Marlon Brando Wasn't The Studio's First Choice
It's a role that has largely defined his career. Although Marlon Brando was a big Hollywood star before The Godfather — he won an Academy Award for his part in On The Waterfront, for instance — Paramount Pictures didn't think he fit the role as Vito Corleone. Francis Coppola saw things differently, however, and pushed for Brando to do a screen test.
The test worked, and Brando impressed the studio with how well he actually brought the character to life. Coppola knew what the studio heads didn't — that's Brando's acting chops, from the way he spoke to the way he carried himself, was the perfect portrayal for Don Corleone.
Al Pacino Was Almost Passed Over
We already detailed how Paramount Pictures didn't want Marlon Brando at first to be Don Vito Corleone. Equally puzzling is the fact that the studios didn't think Al Pacino was right to play Michael Corleone.
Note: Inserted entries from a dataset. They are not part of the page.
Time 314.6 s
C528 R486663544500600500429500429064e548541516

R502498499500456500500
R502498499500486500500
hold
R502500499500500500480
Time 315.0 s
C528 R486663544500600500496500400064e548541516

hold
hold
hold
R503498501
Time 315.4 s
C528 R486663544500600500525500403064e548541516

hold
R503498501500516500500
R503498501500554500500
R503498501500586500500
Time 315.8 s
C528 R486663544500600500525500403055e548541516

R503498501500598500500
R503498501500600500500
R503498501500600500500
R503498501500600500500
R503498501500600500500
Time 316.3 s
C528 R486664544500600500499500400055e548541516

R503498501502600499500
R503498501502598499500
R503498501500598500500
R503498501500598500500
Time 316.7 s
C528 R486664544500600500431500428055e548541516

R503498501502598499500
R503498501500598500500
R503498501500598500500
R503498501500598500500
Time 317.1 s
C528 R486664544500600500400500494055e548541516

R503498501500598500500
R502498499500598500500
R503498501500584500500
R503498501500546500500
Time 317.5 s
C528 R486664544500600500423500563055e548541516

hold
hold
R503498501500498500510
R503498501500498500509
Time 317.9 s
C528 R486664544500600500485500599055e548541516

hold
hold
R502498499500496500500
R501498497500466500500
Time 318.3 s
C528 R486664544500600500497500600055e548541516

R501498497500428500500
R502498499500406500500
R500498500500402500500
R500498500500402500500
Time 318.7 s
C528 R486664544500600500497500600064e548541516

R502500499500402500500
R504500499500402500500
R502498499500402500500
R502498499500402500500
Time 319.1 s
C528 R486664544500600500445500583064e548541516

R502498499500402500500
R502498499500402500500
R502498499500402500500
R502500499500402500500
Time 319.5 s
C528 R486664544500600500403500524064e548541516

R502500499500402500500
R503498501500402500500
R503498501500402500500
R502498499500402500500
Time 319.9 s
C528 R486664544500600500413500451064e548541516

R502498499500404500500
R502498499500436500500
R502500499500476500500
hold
Paramount wanted someone different for the part, and pushed for actors like Dustin Hoffman, Jack Nicholson, Robert Redford, and others to be considered.
While those actors are all great in their own respects, it'd be hard to imagine the film with anyone other than Al Pacino involved. He blew away expectations with his audition for the role, and mesmerized audiences with his portrayal on the big screen.
Marlon Brando Protested His Oscar Win
Marlon Brando was hands-down the favorite to win the Academy Award for Best Actor for his role in The Godfather. Most people who are in his position tend to prepare themselves with a speech they might give at the event. But Brando actually had different preparations in mind...
He didn't accept the award. He didn't even show up — Brando sent Native American activist Sacheen Littlefeather there to speak on his behalf, to tell the audience and the Academy that he was denying the award due to mistreatment of Native Americans in Hollywood. It was a controversial choice, as many saw it as a disrespectful move toward the film industry that was trying to recognize Brando's accomplishments.
Coppola Was Almost Fired
Paramount Pictures almost made a lot of bad decisions regarding who would be working in and on their film. First, they had issues with Brando, then Pacino. At one point, they also thought about canning Francis Coppola, the director and co-writer of the screenplay.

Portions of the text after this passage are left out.